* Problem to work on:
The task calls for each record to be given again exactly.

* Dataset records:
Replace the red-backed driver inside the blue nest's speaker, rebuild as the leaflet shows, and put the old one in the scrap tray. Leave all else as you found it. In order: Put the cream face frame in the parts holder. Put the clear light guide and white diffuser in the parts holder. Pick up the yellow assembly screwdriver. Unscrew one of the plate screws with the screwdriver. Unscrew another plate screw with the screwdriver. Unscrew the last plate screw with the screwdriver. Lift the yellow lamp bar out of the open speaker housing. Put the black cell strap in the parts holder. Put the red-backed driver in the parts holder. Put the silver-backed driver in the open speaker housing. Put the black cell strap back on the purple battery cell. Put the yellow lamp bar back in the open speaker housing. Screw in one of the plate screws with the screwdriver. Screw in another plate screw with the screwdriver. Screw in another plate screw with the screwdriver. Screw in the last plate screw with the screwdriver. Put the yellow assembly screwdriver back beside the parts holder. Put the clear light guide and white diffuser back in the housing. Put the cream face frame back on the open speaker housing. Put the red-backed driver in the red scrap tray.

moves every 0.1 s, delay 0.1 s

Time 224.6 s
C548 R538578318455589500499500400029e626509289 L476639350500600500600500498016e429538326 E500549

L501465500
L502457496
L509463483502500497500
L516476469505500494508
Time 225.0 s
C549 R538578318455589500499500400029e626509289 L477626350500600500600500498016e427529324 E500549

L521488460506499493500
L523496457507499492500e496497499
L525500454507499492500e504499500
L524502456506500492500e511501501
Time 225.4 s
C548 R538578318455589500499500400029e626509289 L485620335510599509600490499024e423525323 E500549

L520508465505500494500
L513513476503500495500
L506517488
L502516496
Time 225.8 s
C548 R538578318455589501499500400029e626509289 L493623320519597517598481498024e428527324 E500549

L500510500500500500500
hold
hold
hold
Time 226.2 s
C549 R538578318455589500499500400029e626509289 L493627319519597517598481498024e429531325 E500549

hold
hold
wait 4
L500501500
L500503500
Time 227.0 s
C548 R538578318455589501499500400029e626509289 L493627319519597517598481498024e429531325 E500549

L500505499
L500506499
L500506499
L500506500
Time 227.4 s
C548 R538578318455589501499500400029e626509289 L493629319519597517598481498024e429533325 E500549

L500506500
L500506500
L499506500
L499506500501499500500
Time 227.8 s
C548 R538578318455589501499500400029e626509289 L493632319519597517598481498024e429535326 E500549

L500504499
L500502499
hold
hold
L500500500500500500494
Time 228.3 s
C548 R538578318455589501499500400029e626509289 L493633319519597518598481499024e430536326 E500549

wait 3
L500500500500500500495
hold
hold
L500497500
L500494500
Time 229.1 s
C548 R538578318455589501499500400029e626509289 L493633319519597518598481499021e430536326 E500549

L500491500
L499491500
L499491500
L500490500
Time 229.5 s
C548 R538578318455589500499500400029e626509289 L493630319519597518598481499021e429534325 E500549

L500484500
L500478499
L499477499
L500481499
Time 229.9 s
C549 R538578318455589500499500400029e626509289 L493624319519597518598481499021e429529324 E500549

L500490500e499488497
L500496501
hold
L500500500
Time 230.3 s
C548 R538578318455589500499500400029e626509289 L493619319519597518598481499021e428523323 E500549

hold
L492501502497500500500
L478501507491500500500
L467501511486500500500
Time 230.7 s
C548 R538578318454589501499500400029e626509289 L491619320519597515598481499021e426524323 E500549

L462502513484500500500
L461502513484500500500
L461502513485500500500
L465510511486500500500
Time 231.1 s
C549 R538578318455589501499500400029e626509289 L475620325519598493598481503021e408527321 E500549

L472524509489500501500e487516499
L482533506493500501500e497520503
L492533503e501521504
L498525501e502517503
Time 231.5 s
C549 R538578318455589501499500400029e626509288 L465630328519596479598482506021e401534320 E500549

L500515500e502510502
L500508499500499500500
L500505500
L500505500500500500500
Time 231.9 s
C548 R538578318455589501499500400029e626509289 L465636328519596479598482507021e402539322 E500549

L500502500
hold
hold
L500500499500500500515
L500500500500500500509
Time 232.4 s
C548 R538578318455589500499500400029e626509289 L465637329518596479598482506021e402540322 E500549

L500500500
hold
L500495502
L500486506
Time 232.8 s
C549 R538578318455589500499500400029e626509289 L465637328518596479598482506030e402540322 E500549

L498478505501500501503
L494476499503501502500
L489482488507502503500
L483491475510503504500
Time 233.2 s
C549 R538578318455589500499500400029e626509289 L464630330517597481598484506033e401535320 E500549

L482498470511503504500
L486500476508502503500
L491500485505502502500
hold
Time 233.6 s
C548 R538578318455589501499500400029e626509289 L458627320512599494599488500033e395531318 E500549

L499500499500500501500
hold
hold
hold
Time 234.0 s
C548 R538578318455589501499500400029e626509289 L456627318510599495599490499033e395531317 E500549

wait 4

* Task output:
Replace the red-backed driver inside the blue nest's speaker, rebuild as the leaflet shows, and put the old one in the scrap tray. Leave all else as you found it. In order: Put the cream face frame in the parts holder. Put the clear light guide and white diffuser in the parts holder. Pick up the yellow assembly screwdriver. Unscrew one of the plate screws with the screwdriver. Unscrew another plate screw with the screwdriver. Unscrew the last plate screw with the screwdriver. Lift the yellow lamp bar out of the open speaker housing. Put the black cell strap in the parts holder. Put the red-backed driver in the parts holder. Put the silver-backed driver in the open speaker housing. Put the black cell strap back on the purple battery cell. Put the yellow lamp bar back in the open speaker housing. Screw in one of the plate screws with the screwdriver. Screw in another plate screw with the screwdriver. Screw in another plate screw with the screwdriver. Screw in the last plate screw with the screwdriver. Put the yellow assembly screwdriver back beside the parts holder. Put the clear light guide and white diffuser back in the housing. Put the cream face frame back on the open speaker housing. Put the red-backed driver in the red scrap tray.

moves every 0.1 s, delay 0.1 s

Time 224.6 s
C548 R538578318455589500499500400029e626509289 L476639350500600500600500498016e429538326 E500549

L501465500
L502457496
L509463483502500497500
L516476469505500494508
Time 225.0 s
C549 R538578318455589500499500400029e626509289 L477626350500600500600500498016e427529324 E500549

L521488460506499493500
L523496457507499492500e496497499
L525500454507499492500e504499500
L524502456506500492500e511501501
Time 225.4 s
C548 R538578318455589500499500400029e626509289 L485620335510599509600490499024e423525323 E500549

L520508465505500494500
L513513476503500495500
L506517488
L502516496
Time 225.8 s
C548 R538578318455589501499500400029e626509289 L493623320519597517598481498024e428527324 E500549

L500510500500500500500
hold
hold
hold
Time 226.2 s
C549 R538578318455589500499500400029e626509289 L493627319519597517598481498024e429531325 E500549

hold
hold
wait 4
L500501500
L500503500
Time 227.0 s
C548 R538578318455589501499500400029e626509289 L493627319519597517598481498024e429531325 E500549

L500505499
L500506499
L500506499
L500506500
Time 227.4 s
C548 R538578318455589501499500400029e626509289 L493629319519597517598481498024e429533325 E500549

L500506500
L500506500
L499506500
L499506500501499500500
Time 227.8 s
C548 R538578318455589501499500400029e626509289 L493632319519597517598481498024e429535326 E500549

L500504499
L500502499
hold
hold
L500500500500500500494
Time 228.3 s
C548 R538578318455589501499500400029e626509289 L493633319519597518598481499024e430536326 E500549

wait 3
L500500500500500500495
hold
hold
L500497500
L500494500
Time 229.1 s
C548 R538578318455589501499500400029e626509289 L493633319519597518598481499021e430536326 E500549

L500491500
L499491500
L499491500
L500490500
Time 229.5 s
C548 R538578318455589500499500400029e626509289 L493630319519597518598481499021e429534325 E500549

L500484500
L500478499
L499477499
L500481499
Time 229.9 s
C549 R538578318455589500499500400029e626509289 L493624319519597518598481499021e429529324 E500549

L500490500e499488497
L500496501
hold
L500500500
Time 230.3 s
C548 R538578318455589500499500400029e626509289 L493619319519597518598481499021e428523323 E500549

hold
L492501502497500500500
L478501507491500500500
L467501511486500500500
Time 230.7 s
C548 R538578318454589501499500400029e626509289 L491619320519597515598481499021e426524323 E500549

L462502513484500500500
L461502513484500500500
L461502513485500500500
L465510511486500500500
Time 231.1 s
C549 R538578318455589501499500400029e626509289 L475620325519598493598481503021e408527321 E500549

L472524509489500501500e487516499
L482533506493500501500e497520503
L492533503e501521504
L498525501e502517503
Time 231.5 s
C549 R538578318455589501499500400029e626509288 L465630328519596479598482506021e401534320 E500549

L500515500e502510502
L500508499500499500500
L500505500
L500505500500500500500
Time 231.9 s
C548 R538578318455589501499500400029e626509289 L465636328519596479598482507021e402539322 E500549

L500502500
hold
hold
L500500499500500500515
L500500500500500500509
Time 232.4 s
C548 R538578318455589500499500400029e626509289 L465637329518596479598482506021e402540322 E500549

L500500500
hold
L500495502
L500486506
Time 232.8 s
C549 R538578318455589500499500400029e626509289 L465637328518596479598482506030e402540322 E500549

L498478505501500501503
L494476499503501502500
L489482488507502503500
L483491475510503504500
Time 233.2 s
C549 R538578318455589500499500400029e626509289 L464630330517597481598484506033e401535320 E500549

L482498470511503504500
L486500476508502503500
L491500485505502502500
hold
Time 233.6 s
C548 R538578318455589501499500400029e626509289 L458627320512599494599488500033e395531318 E500549

L499500499500500501500
hold
hold
hold
Time 234.0 s
C548 R538578318455589501499500400029e626509289 L456627318510599495599490499033e395531317 E500549

wait 4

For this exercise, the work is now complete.